ABD’nin en az iki binli yıllardan itibaren ortaya koyduğu yönetim pratik olarak yaşanan bu süreci yönetmede ciddi sorunlara yol açmış bulunmaktadır. Elbette meselenin sadece bir yönetim anlayışıyla sınırlı olmadığı söylenebilir ve dünya sisteminin yaşadığı değişim dinamiklerine uzanan başka faktörlere bağlı olarak yaşanan sorunlardan bahsedilebilir. Esasen dünya çapında yaşanan olayların sadece ABD yönetimlerinin kararlarıyla, onlardan bağımsız olarak açıklanamayacağını zaten işin başında kabul etmek gerekir. Mesele çok ciddidir ve Batı merkezli dünya sistemi gerileme sürecine girmiştir ve bu aynı zamanda ABD’nin hegemonik üstünlüğünün de sonunu getirecek bir eğilimdir.
Yeni toplumsal yapı, eski yönetim tarzı
Yaşanan iki büyük değişim dalgasından biri doğrudan doğruya ABD toplumunda ortaya çıkan ekonomik toplumsal gelişmelerin eseridir. İlk belirtileri üzerine neredeyse elli yıldır yazılıp çizilen fakat son yirmi yılda iyice belirginlik kazanan ‘post-endüstriyel süreçler’ yeni bir toplumsal yapı yaratmıştır. Burada ABD ekonomisi bilgi teknolojilerine dayanan yeni bir örgütlenmeye giderken kitlesel üretim biçiminden esnek üretim tarzına geçmiş, sanayi toplumunun ‘tekno-bürokrasisi’ sermaye grupları/kapitalist girişimcileri ve piyasa arasındaki yapısal ilişkiler değişmeye başlamış, teknoloji şirketlerinin belirleyici olduğu bunun finansal sermayeyle eklemleştiği yeni bir ilişki düzeni yükselmiştir.

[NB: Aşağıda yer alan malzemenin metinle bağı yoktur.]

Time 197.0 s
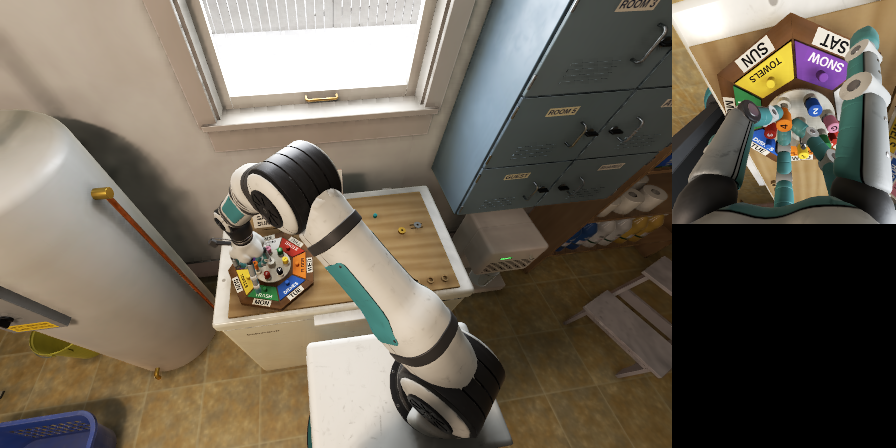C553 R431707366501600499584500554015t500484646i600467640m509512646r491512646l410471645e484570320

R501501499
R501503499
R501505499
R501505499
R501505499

Bilimsel bilgi üretiminin ön plana çıkmasından üniversite ve araştırma kurumlarının yeni bir örgütlenmeye geçmesinden, Silikon Vadisi gibi yeni ekonominin yaratıcı düşünceden teknolojik yeniliklere açılım göstermesinden, girişimci sınıfın hem nitelik hem fiziksel özelliklerindeki değişimden ayrıca bahsetmek gerekebilir fakat benim altını çizmek istediğim husus; ‘tekno-bürokrasinin’ konumunu sarsan ‘tekno-business’ denilebilecek yeni bir orta sınıfın yükselmesidir.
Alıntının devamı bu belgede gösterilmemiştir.